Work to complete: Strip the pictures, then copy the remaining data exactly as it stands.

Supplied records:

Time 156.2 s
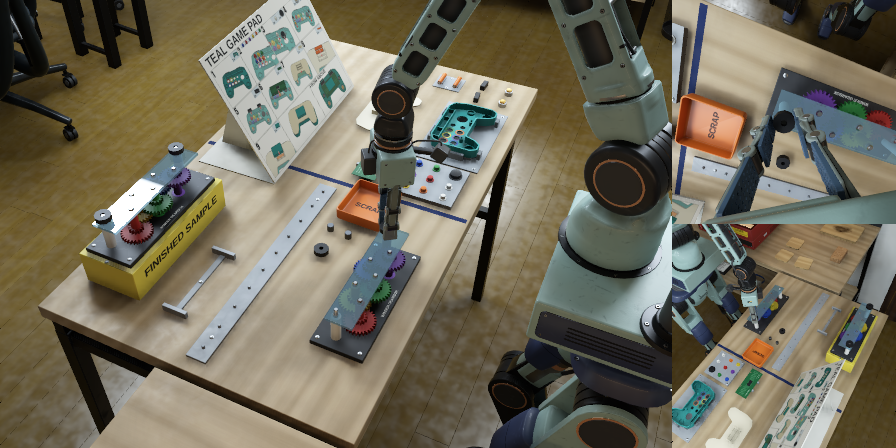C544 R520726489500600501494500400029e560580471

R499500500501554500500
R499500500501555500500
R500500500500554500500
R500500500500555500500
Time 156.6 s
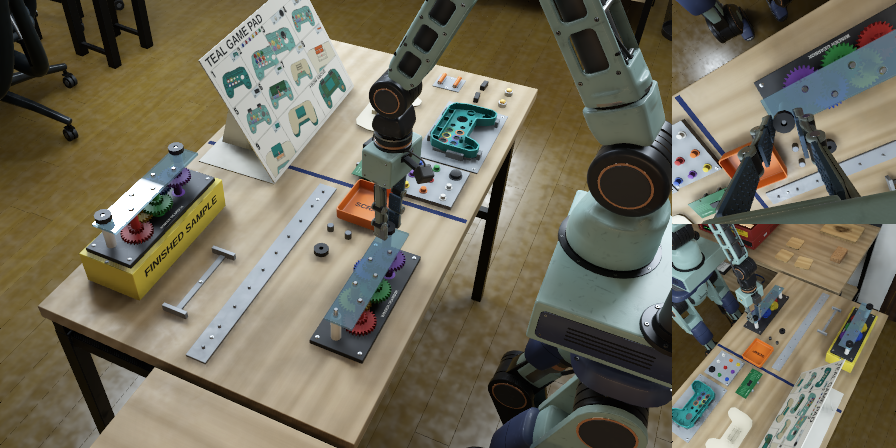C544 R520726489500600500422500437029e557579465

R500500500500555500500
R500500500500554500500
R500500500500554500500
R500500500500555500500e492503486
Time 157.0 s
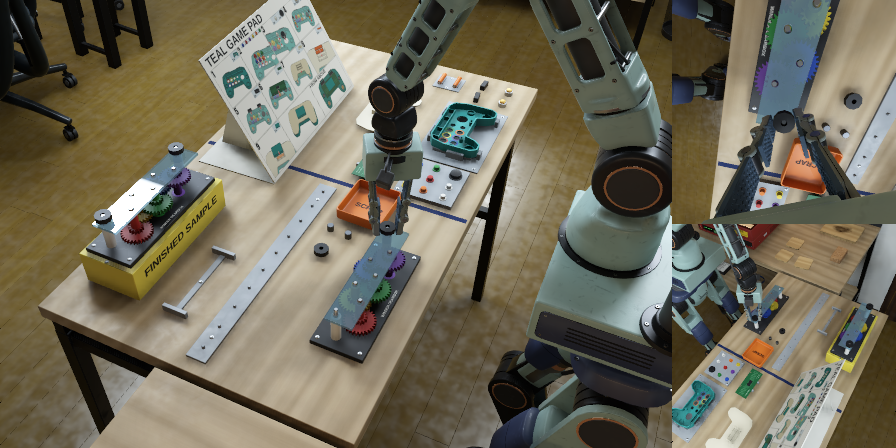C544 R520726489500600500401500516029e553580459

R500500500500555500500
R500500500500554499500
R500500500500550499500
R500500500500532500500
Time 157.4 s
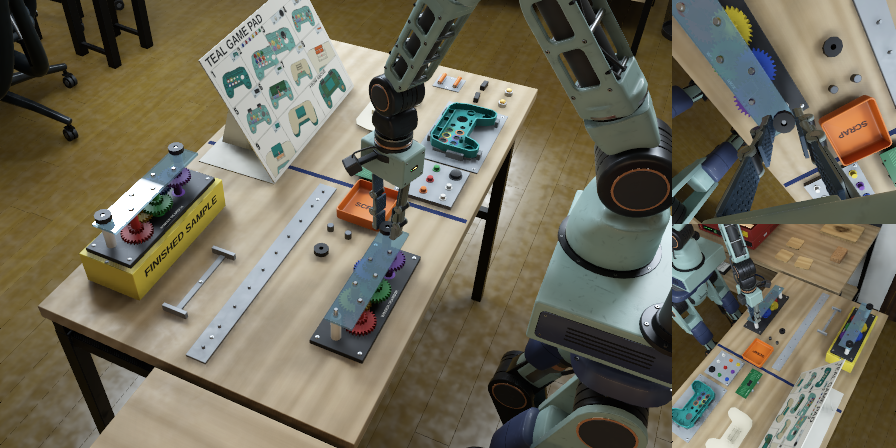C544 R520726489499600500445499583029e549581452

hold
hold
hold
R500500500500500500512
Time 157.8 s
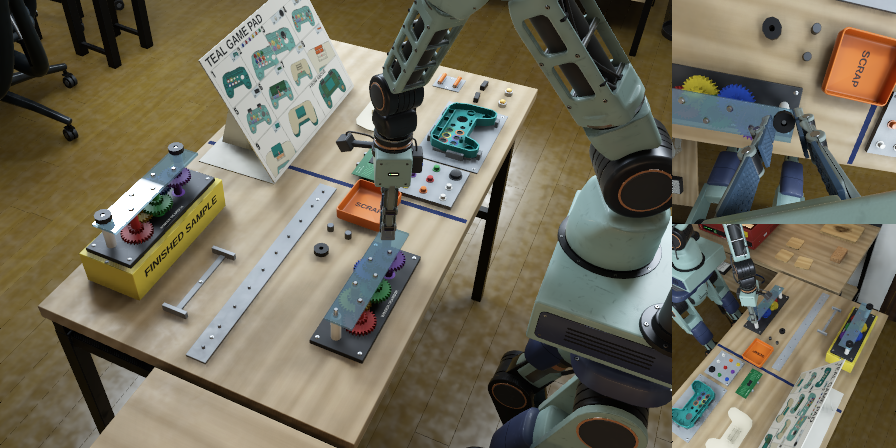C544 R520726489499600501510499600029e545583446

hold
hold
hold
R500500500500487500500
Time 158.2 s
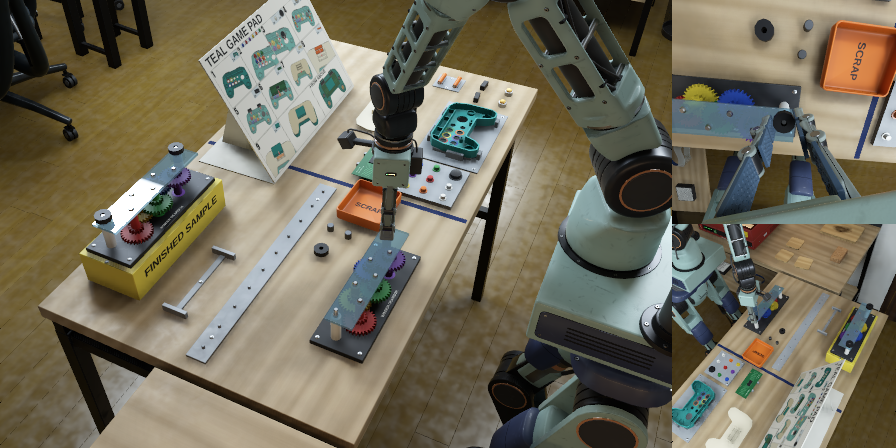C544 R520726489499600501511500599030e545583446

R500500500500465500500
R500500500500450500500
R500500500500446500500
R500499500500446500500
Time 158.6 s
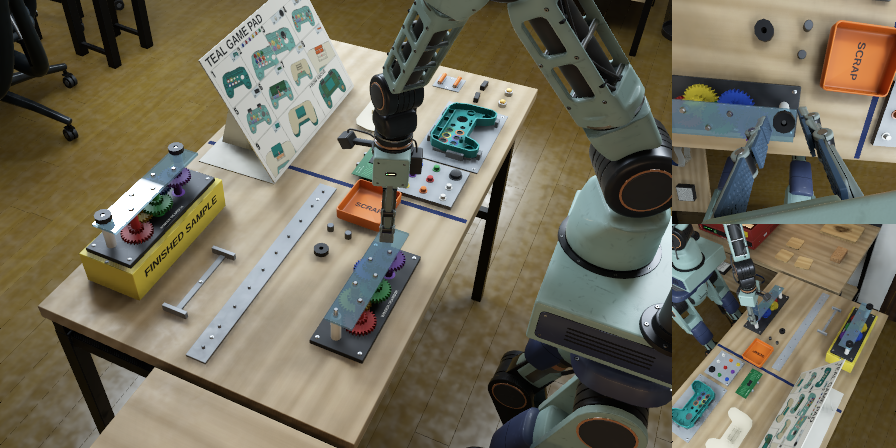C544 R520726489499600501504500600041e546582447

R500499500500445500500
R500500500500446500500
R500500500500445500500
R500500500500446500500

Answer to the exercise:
Time 156.2 s
C544 R520726489500600501494500400029e560580471

R499500500501554500500
R499500500501555500500
R500500500500554500500
R500500500500555500500
Time 156.6 s
C544 R520726489500600500422500437029e557579465

R500500500500555500500
R500500500500554500500
R500500500500554500500
R500500500500555500500e492503486
Time 157.0 s
C544 R520726489500600500401500516029e553580459

R500500500500555500500
R500500500500554499500
R500500500500550499500
R500500500500532500500
Time 157.4 s
C544 R520726489499600500445499583029e549581452

hold
hold
hold
R500500500500500500512
Time 157.8 s
C544 R520726489499600501510499600029e545583446

hold
hold
hold
R500500500500487500500
Time 158.2 s
C544 R520726489499600501511500599030e545583446

R500500500500465500500
R500500500500450500500
R500500500500446500500
R500499500500446500500
Time 158.6 s
C544 R520726489499600501504500600041e546582447

R500499500500445500500
R500500500500446500500
R500500500500445500500
R500500500500446500500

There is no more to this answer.